Y tomó la decisión inaudita de pedir sugerencias incluso a las comunidades cristianas no católicas, al invitar «a todos los pastores y teólogos de nuestras Iglesias para que busquemos, por supuesto juntos, las formas con las que este ministerio pueda realizar un servicio de fe y de amor reconocido por unos y otros» (ibid.). Esta llamada ha obtenido eco, y el diálogo ha comenzado ya, con distintas iniciativas en los últimos años (2). Juan Pablo II no ha tenido tiempo de culminar este proceso de reflexión, que proseguirá su sucesor.
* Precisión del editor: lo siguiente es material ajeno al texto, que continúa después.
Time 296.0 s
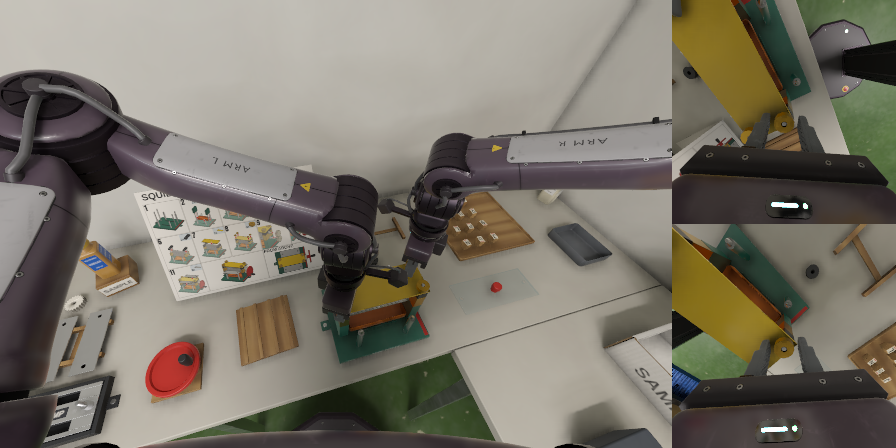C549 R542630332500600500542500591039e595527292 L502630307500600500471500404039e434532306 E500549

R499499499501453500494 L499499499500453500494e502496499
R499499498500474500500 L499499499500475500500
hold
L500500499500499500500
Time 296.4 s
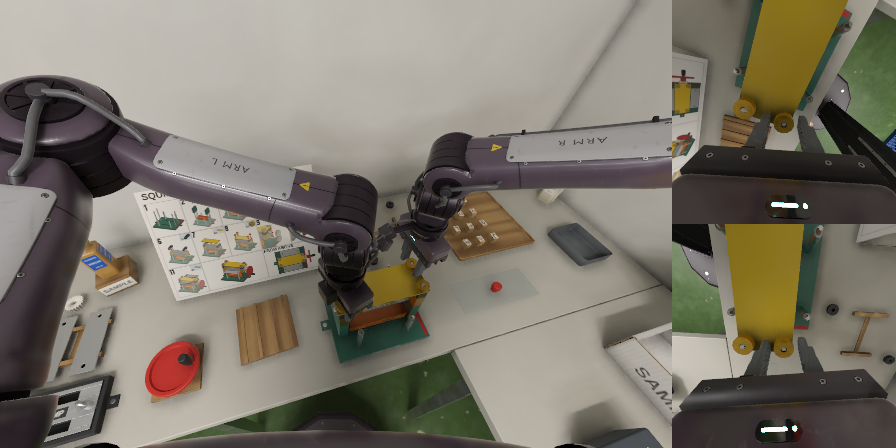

___________________(1) Congregación para la Doctrina de la Fe, «El primado del sucesor de Pedro en el misterio de la Iglesia»; texto publicado, junto con comentarios, por Ediciones Palabra, Madrid, 2003 (ver Aceprensa 161/98 y 135/03, 2ª parte).(2) José Ramón Villar, «El primado del Papa: lo esencial y lo mudable», Aceprensa 135/03, 1ª parte.(3) Catequesis de Juan Pablo II en las audiencias generales, noviembre 1992-marzo 1993, resumida en Aceprensa 66/93: «El servicio del Papa en la Iglesia».(4) José Orlandis, «El pontificado romano en la historia», Palabra, Madrid, 1996, p. 281 (ver Aceprensa 26/97).